St. Cecilia, Virgin Martyr
St. Cecilia, Virgin Martyr
Father ShannonM. Collins, CPM
"The Bridegroom is here" (Matthew). Feast of St Cecilia —Virgin Martyr Nov. 22.
i. W.C. Fields' comment — "just looking for loopholes." Seeking to escape the grim reaper and bypass the judgment to come.
ii. No loopholes in the spiritual life — no sneaking into heaven — when the Bridegroom comes for us — and come He will — He will look for grace in our soul — do we have a participation in the divine nature? A share in God's Life? In the story of the 10 Virgins, we are given an idea of just how salvation will be worked out. Our dear Lord — the Groom — will come looking for appropriate spouses, virgins who are ready to be espoused and to join the Wedding Feast of Heaven. He may delay His coming, so the Christian must always be prepared — the true Christian must be a wise virgin whose lamp has oil, i.e. grace in the soul. The foolish virgins are those Christians who are empty of grace and therefore have no life, no fire. They have not the Light of the World. Their end will be the divorce of hell — an eternal separation from God.
iii.

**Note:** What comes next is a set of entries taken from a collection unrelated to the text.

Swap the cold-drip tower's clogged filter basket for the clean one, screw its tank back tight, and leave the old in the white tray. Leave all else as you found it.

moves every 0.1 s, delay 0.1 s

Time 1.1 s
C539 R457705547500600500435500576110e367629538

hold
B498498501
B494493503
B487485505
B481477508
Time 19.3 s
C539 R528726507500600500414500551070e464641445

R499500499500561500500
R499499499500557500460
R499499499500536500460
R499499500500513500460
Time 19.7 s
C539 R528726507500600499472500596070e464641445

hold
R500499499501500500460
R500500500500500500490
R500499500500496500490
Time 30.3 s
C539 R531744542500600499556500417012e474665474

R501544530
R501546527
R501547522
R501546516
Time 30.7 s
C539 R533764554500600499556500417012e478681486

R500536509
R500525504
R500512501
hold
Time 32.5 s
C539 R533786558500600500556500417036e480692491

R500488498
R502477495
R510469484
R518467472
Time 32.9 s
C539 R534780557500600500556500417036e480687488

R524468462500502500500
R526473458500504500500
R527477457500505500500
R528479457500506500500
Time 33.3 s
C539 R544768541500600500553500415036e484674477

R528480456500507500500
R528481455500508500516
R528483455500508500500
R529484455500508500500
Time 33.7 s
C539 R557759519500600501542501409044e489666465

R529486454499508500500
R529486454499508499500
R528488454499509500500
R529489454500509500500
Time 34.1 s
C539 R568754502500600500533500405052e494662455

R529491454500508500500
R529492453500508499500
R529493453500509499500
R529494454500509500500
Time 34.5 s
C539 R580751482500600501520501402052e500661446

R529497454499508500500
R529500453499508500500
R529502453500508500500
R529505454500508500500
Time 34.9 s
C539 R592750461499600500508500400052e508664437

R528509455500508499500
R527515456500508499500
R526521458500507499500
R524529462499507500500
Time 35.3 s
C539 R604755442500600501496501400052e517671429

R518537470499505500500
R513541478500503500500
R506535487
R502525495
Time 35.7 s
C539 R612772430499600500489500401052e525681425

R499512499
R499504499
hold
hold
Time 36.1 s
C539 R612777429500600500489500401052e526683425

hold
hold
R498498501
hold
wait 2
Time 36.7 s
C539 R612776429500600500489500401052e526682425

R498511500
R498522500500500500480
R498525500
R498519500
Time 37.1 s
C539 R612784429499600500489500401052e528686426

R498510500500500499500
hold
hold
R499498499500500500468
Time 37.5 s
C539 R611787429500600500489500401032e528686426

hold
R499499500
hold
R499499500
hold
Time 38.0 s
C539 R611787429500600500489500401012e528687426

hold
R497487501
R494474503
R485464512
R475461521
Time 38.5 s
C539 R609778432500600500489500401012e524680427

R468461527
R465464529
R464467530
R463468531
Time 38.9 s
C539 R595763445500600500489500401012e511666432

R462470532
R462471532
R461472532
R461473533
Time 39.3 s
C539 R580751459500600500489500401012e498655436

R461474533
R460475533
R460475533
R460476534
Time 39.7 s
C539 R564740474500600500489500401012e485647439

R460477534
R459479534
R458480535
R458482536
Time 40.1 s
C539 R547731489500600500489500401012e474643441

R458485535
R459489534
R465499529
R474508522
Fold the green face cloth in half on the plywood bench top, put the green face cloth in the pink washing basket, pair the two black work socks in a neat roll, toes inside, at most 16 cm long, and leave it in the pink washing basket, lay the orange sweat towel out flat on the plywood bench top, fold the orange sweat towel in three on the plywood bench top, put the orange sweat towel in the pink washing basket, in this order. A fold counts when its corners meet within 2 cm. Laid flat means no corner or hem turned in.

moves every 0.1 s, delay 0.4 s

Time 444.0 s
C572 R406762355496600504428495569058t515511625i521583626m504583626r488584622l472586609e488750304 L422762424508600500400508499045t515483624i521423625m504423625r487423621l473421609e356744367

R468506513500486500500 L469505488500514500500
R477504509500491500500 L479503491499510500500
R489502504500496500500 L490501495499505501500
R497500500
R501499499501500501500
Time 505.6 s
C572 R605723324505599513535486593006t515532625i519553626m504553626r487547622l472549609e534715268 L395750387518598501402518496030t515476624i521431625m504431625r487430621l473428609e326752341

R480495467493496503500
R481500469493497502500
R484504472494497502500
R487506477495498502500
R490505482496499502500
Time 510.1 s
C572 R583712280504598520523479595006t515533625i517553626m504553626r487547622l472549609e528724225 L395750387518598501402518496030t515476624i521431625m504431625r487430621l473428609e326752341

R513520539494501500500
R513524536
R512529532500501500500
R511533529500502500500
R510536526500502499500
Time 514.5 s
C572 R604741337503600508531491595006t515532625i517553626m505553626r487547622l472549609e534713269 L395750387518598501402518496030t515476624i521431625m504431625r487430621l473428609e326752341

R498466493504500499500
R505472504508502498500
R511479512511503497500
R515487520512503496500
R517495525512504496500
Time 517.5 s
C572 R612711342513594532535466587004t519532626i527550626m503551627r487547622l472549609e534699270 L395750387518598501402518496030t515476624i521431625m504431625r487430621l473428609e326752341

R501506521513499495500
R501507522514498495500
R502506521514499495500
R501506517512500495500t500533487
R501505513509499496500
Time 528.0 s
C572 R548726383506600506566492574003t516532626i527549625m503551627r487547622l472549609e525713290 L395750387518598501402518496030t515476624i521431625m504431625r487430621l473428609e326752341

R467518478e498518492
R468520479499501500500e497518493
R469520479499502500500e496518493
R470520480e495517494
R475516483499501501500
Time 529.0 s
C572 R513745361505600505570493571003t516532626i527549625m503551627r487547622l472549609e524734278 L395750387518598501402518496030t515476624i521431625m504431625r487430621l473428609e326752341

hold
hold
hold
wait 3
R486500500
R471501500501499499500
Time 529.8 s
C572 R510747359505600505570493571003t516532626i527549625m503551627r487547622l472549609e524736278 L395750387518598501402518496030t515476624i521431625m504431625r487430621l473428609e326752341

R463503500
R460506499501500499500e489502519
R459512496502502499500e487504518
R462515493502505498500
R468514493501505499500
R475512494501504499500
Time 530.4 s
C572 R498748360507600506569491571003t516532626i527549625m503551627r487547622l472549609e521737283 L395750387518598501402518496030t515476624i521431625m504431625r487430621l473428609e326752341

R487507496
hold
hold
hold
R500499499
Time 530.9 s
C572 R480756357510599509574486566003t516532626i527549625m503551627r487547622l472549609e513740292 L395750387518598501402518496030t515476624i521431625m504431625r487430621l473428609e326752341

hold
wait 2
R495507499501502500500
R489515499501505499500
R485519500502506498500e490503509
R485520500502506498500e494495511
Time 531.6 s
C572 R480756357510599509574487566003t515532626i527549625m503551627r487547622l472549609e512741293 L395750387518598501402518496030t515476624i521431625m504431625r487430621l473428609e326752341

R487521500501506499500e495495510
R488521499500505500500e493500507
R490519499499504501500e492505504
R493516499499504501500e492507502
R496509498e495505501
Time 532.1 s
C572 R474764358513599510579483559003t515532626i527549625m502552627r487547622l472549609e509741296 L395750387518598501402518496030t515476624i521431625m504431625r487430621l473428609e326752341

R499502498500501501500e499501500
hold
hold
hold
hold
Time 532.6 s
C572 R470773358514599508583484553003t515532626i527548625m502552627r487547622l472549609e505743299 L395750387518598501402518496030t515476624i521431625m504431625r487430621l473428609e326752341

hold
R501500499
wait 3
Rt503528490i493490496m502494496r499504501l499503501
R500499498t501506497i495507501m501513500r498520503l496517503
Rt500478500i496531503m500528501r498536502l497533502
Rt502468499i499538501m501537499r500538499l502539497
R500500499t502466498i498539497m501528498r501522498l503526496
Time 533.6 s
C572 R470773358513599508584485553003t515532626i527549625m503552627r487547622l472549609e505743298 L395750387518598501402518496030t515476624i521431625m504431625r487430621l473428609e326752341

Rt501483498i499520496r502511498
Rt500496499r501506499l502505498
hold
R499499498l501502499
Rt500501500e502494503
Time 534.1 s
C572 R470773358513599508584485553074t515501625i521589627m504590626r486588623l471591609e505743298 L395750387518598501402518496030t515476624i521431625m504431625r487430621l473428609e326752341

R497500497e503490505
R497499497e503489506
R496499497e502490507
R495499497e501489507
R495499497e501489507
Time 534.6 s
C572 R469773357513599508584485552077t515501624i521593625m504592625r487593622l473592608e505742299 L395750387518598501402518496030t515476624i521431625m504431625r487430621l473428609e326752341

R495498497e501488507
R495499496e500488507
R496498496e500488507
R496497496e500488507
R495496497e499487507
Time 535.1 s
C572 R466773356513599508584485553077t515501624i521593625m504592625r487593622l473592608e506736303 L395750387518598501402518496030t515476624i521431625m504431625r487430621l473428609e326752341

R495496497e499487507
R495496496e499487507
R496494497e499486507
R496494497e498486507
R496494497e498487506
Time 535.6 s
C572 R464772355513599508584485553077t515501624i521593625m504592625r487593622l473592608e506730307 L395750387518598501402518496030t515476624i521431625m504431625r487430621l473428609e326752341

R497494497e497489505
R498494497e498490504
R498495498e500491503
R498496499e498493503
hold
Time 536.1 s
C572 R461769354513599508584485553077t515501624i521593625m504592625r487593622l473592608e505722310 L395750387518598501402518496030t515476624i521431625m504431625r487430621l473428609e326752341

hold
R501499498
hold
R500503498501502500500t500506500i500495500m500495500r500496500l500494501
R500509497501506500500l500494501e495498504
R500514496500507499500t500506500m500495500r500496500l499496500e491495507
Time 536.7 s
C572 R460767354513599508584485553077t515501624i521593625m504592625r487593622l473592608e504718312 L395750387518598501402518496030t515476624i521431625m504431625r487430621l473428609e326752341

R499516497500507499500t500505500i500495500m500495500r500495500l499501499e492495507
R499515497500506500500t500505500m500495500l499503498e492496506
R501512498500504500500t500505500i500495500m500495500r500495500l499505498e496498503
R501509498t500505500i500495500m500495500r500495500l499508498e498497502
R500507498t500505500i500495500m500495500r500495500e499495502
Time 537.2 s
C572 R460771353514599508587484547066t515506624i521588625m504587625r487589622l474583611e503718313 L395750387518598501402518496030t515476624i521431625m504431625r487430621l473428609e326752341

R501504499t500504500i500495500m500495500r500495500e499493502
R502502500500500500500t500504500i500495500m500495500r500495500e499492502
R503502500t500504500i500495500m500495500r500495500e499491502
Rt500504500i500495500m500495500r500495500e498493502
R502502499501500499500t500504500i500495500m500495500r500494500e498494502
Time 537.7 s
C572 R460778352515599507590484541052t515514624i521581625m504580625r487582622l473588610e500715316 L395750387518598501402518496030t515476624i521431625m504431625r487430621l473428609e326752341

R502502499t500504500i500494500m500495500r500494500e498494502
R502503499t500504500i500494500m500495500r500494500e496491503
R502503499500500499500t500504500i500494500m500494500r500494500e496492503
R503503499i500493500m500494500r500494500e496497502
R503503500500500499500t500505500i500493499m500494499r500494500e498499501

Damnation — the Loss of God — one can lose their wallet, watch, jewelry, best friend, even one's spouse — but to lose God the only Individual Who can truly satisfy our hunger for love — this loss is unimaginable. In the cloistered life of a monastery, the nuns anticipate that wedding feast on earth and they seek to keep the flame of supernatural life alive. While all Catholics are bound in soul to the good Lord at Baptism, the religious, the nuns have given their bodies to Christ as well. Sealed fountains, they will admit no other lover. Possessed in Body and Soul, they will stay within an enclosure, for keeping company with the world, flirting with the outside would be nothing short of adultery. In marriage, spouses have rights over one another, including bodily rights. The good Lord had such rights over these His spouses. He has allured them into the desert of the cloister.
iv. But with the cloistered nun having embraced this Divine Spouse, she learns to love evermore as Christ does. Isn't it true that spouses in the world become evermore complementary — they belong together — many even begin to resemble each other. Well in the religious life the same is true and more. Religious should begin to resemble Christ more fully. One's love can be more universal — with no individual natural spouse nor individual family, the religious woman should be evermore expansive in her love — her natural instinct to give, to nurture, to mother, to be the Bride should grow in its capacity until it is truly Christ-like. Such a woman was the 3rd Century Virgin Martyr, St. Cecilia, who is one of the seven saintly women mentioned in the great Roman Canon.
v. Even when promised in marriage to a pagan named Valerian, she remained true to her Divine Spouse. On the evening of their wedding day, Cecilia told Valerian that she had an angel guarding her virginity — an angel that would cause him suffering if he was to violate her. Being of good will Valerian said "Show me this angel ... if he be of God, I will refrain as you wish." Ever the evangelizer, Cecilia, stated that her husband would only see the angel if he was enlightened and illumined by the Sacrament of Baptism. Pope Urban I administered the Sacrament, upon which Valerian saw the heavenly guardian. Cecilia's house would become a local church in which hundreds during her life would receive new life with the Sacrament of Faith.
vi. And when one is in love, he often sings. St. Francis and his companions would sing to the glory of God. And when Francis was truly happy, he would sing in French. On the day of her wedding, Cecilia sang in her heart to the God she loved. She sang sacred music, of which she is the patroness, for such music is set aside for the divine. This is why St. Cecilia is often pictured next to an organ. An organ is the most perfect and the most preferred musical instrument in the church for it most closely imitates the human voice — yes the human voice the most perfect instrument of all for it vocalizes the love within the soul. People often quote St. Augustine, Church Father and doctor, as saying singing is praying twice — actually he said singing well is praying twice. I sometimes emphasize this with the brother knights.
vii. Love desires union with the beloved — for Cecilia it was to be united with Christ in His perfect continence — His perfect, physical virginity and yes, to be united in His death — His martyrdom. Having sought to bury her husband and his friend, who were martyred for the Faith, Cecilia was executed in her own home. At first, the executioners sought to suffocate her in a room set aside for vapor baths. Feeding the furnace with seven times more fuel than normal, Cecilia remarkably remained alive for a day and a half without any harm. Like the three young men Hananiah, Azariah, and Mishael. Then having failed in this manner of execution, a soldier sought to behead her in the same room. Unable to accomplish fully the task after three blows with a sword — for the law allowed no more blows — Cecilia was left with her head half severed for three days — and how she sang the praises of God as Christians flocked to her side. At her death, she held out three fingers on her right hand and one on her left to show her faith in the Holy Trinity — Three Persons in one God.
viii. Under the altar of the Basilica of St. Cecilia, this virgin martyr is buried. A famous statue that shows the position of her body at death marks the spot. Also, it is said the marble used for the altar stone in the Church is the very marble upon which St. Cecilia was martyred. As is most appropriate for this virgin whose lamp was well lit with grace, her body was exhumed more than 1300 years after its burial and was found incorrupt.